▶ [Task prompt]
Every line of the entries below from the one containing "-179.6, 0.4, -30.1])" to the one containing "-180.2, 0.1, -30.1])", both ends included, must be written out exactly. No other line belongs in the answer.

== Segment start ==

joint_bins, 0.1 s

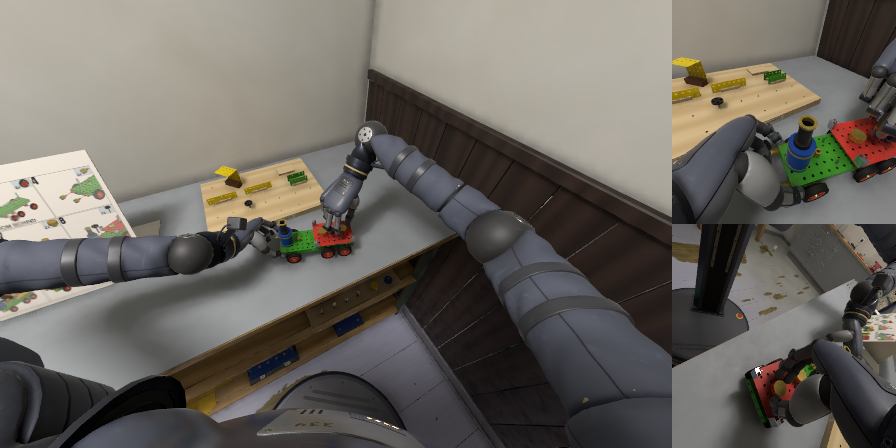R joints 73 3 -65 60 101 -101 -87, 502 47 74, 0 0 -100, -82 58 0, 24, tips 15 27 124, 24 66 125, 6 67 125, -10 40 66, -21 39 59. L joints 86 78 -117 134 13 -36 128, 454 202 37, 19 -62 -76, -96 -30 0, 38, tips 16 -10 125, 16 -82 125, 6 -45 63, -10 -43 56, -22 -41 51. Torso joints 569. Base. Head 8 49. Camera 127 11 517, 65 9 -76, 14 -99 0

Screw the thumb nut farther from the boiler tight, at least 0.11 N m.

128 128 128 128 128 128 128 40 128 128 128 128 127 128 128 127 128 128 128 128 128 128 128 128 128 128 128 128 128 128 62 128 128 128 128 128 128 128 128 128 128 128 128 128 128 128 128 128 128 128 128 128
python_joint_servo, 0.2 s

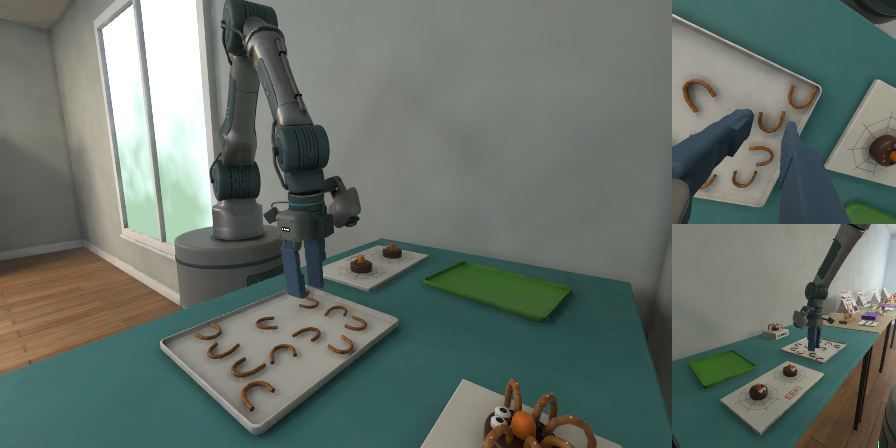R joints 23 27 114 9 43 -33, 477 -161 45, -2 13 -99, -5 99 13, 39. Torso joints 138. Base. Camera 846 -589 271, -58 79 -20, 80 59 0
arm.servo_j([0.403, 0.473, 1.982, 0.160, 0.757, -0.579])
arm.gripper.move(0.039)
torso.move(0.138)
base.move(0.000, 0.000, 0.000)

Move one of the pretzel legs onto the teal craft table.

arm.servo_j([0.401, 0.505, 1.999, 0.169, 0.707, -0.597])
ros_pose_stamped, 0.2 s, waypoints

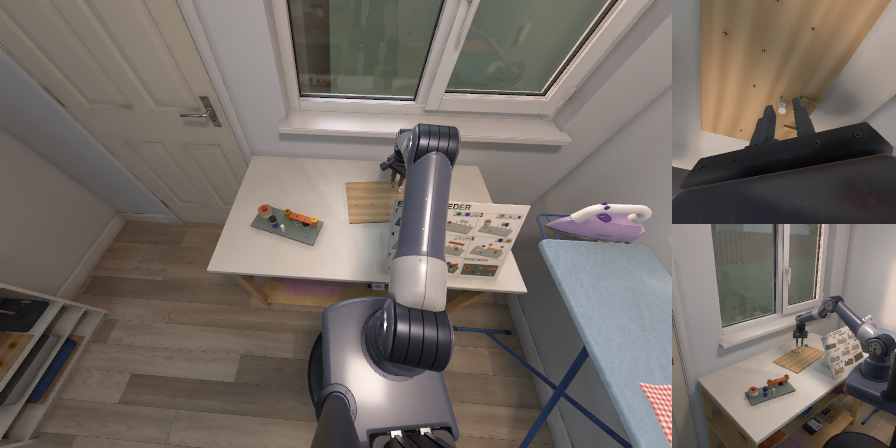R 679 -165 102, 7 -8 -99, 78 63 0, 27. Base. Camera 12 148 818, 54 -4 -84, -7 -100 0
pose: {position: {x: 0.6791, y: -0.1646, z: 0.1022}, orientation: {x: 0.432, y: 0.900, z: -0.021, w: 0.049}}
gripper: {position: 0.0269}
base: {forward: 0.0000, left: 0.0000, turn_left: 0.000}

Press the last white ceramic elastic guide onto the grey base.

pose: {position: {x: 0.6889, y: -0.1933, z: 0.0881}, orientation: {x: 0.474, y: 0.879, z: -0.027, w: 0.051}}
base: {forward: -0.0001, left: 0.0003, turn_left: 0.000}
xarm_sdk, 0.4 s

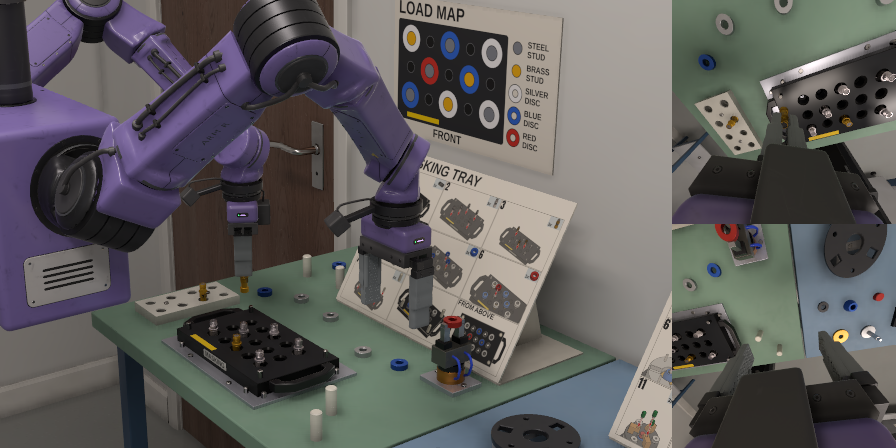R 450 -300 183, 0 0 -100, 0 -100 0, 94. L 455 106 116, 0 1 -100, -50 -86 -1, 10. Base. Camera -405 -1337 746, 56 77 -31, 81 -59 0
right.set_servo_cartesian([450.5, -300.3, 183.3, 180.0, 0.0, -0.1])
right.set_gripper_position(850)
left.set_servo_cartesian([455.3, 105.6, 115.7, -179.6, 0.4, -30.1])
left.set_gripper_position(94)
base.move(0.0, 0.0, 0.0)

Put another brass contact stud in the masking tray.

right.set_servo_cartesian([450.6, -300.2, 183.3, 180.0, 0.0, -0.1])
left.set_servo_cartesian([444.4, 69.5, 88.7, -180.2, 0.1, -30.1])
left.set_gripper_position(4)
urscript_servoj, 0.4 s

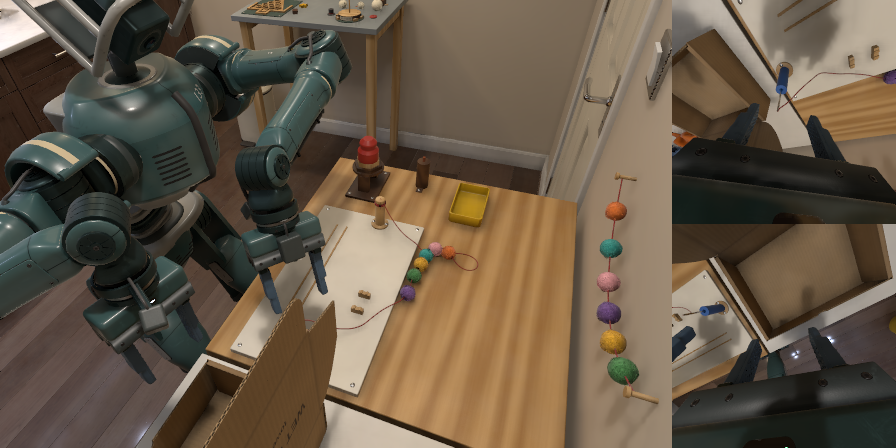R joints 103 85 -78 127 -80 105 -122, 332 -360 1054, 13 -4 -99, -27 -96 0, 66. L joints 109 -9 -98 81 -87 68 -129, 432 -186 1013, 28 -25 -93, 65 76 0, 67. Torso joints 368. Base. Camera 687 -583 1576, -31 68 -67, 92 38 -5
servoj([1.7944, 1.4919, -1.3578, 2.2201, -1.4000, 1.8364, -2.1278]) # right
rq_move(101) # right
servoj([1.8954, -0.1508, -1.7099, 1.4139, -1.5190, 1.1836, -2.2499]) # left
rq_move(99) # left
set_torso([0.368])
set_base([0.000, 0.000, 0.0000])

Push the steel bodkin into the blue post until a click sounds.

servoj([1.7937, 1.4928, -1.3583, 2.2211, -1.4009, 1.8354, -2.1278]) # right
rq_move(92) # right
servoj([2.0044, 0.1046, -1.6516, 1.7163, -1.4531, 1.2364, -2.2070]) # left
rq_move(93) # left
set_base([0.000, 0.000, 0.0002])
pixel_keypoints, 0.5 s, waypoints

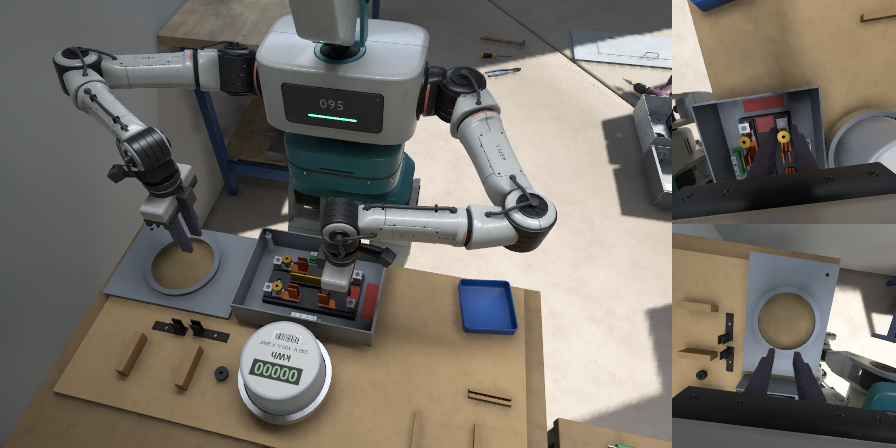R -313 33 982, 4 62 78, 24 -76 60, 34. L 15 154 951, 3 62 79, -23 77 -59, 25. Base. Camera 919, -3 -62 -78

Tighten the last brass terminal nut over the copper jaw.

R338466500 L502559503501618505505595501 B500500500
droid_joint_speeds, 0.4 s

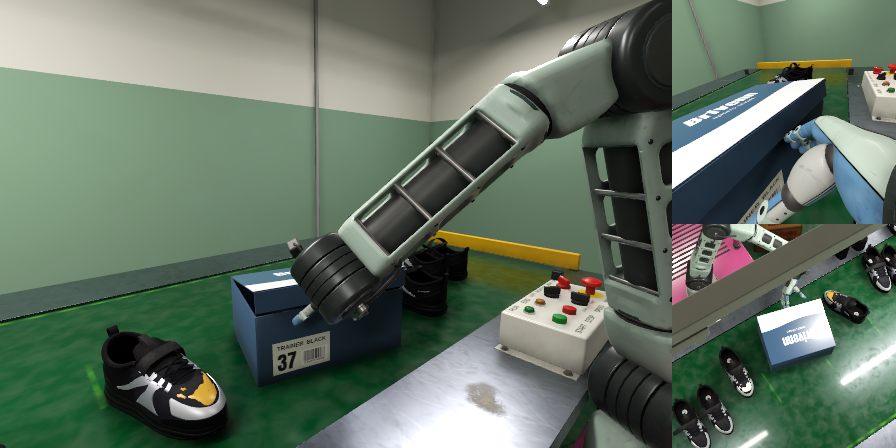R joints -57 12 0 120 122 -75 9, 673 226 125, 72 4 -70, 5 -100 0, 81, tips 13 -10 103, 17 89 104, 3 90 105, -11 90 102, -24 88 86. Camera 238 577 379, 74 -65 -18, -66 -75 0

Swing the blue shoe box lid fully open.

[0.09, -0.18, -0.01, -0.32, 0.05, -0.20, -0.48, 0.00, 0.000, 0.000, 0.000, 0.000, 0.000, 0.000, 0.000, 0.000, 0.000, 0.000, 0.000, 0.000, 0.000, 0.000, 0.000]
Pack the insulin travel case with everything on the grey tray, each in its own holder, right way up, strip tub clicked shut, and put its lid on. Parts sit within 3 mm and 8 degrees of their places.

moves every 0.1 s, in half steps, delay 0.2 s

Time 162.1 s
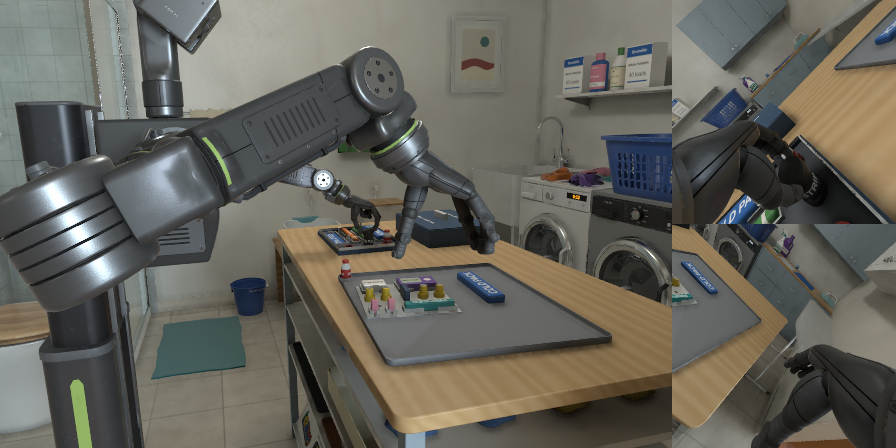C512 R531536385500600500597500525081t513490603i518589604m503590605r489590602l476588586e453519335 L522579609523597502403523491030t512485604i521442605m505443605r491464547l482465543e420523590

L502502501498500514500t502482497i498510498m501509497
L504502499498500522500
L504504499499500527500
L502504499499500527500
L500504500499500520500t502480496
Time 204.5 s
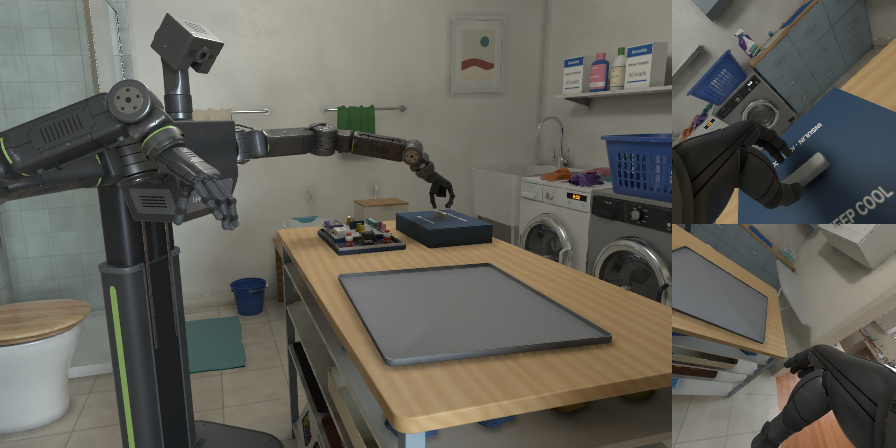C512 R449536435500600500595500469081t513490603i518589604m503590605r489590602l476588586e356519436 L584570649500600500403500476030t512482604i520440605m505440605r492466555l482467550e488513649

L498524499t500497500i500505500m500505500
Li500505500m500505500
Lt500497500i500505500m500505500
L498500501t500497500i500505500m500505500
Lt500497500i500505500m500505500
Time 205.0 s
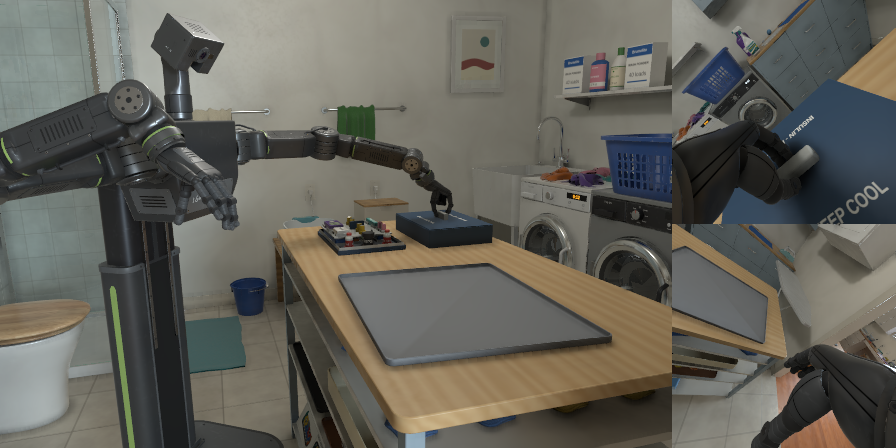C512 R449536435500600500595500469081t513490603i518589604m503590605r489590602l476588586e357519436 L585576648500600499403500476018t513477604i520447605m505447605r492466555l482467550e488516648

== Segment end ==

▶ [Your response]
left.set_servo_cartesian([455.3, 105.6, 115.7, -179.6, 0.4, -30.1])
left.set_gripper_position(94)
base.move(0.0, 0.0, 0.0)

Put another brass contact stud in the masking tray.

right.set_servo_cartesian([450.6, -300.2, 183.3, 180.0, 0.0, -0.1])
left.set_servo_cartesian([444.4, 69.5, 88.7, -180.2, 0.1, -30.1])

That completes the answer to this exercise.